A Deeper Look at Git

Introduction

Git is a crucial skill to have, whether you’re just a hobbyist or you aim to become a professional web developer. It’s the “save” button on steroids and allows for seamless collaboration. There really aren’t all that many commands for you to learn, but sometimes the real difficulty of Git comes from visualizing what’s happening.

In this lesson, we’ll help with the visualization by diving deeper than just the git add and git commit and git push commands you’ve mostly been using. We’ll cover topics such as Remotes, Pointers, and Changing Git History. This will expand your understanding of what’s actually going on under the hood with Git.

It is very important to take a look at all of this before progressing any further with the curriculum. The project work is becoming more and more complex, so using a disciplined Git workflow is no longer optional. Hopefully, after going through this lesson, you’ll be much more comfortable changing your Git history and have a better understanding of Git as a whole.

Lesson overview

This section contains a general overview of topics that you will learn in this lesson.

History-changing Git commands
Different ways of changing history
Using remotes to change history
Dangers of history-changing operations
Best practices of history-changing operations
Pointers

Changing history

So let’s say you’re comfortable writing good commit messages and you’re working with branches to have a good Git workflow going. But nobody is perfect, and as you’re writing some beautiful code something goes wrong! Maybe you commit too early and are missing a file. Maybe you mess up one of your commit messages and omit a vital detail.

Let’s look at some ways we can change recent and distant history to fit our needs. We’re going to cover how to:

Change our most recent commit
Change multiple commit messages
Reorder commits
Squash commits together
Split up commits

Getting set up

Before we get started with the lesson, let’s create a Git playground in which we can safely follow along with the code and perform history-changing operations. Go to GitHub, and as you have in the past, create a new repository. Call it whatever you’d like, and clone this repository to your local system. Now, let’s cd into the repository we just cloned and create some new files! Once you’re in the repository, follow along with the following commands (including the typo). Look them up if you’re confused about anything that’s happening.

touch test{1..4}.md
git add test1.md && git commit -m 'Create first file'
git add test2.md && git commit -m 'Create send file'
git add test3.md && git commit -m 'Create third file and create fourth file'

Setting up the code editor

To perform certain Git commands that require opening a text editor, such as git commit --amend and git rebase -i, it’s important to configure your code editor correctly. By default, Git opens the text editor in the command-line interface (CLI), which may prevent you from saving and closing the editor after making changes.

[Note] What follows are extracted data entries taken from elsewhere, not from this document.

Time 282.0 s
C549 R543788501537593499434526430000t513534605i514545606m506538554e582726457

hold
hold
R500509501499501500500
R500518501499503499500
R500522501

To set up your code editor properly, you can follow the instructions provided in the Git Basics lesson. Here’s the specific section that covers the process: Changing the Git Commit Message Editor.

Changing the last commit

So if we look at the last commit we made Uh-Oh!, if you type in git status and git log you can see we forgot to add a file! Let’s add our missing file and run git commit --amend

git add test4.md
git commit --amend

What happened here is we first updated the staging area to include the missing file, and then we replaced the last commit with our new one to include the missing file. If we wanted to, we could have changed the message of the commit and it would have overwritten the message of the past commit.

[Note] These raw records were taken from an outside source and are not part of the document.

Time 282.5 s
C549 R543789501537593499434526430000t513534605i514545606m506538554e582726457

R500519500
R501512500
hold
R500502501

Remember to only amend commits that have not been pushed anywhere! The reason for this is that git commit --amend does not edit the last commit, it replaces that commit with an entirely new one. This means that you could potentially destroy a commit other developers are basing their work on. When rewriting history always make sure that you’re doing so in a safe manner, and that your coworkers are aware of what you’re doing.

Changing multiple commits

Now let’s say we have commits further back in our history that we want to modify. This is where the beautiful command git rebase comes into play! We’re going to get deeper into the complexities of rebase later on in this lesson, but for now we’re going to start out with some very basic usage.

git rebase -i is a command which allows us to interactively stop after each commit we’re trying to modify, and then make whatever changes we wish. We do have to tell this command which is the last commit we want to edit. For example, git rebase -i HEAD~2 allows us to edit the last two commits. Let’s see what this looks like in action, go ahead and type in:

git log
git rebase -i HEAD~2

You should notice that when rebasing, the commits are listed in opposite order compared to how we see them when we use git log. Take a minute to look through all of the options the interactive tool offers you. Now let’s look at the commit messages at the top of the tool. If we wanted to edit one of these commits, we would change the word pick to be edit for the appropriate commit. If we wanted to remove a commit, we would remove it from the list, and if we wanted to change their order, we would change their position in the list. Let’s see what an edit looks like!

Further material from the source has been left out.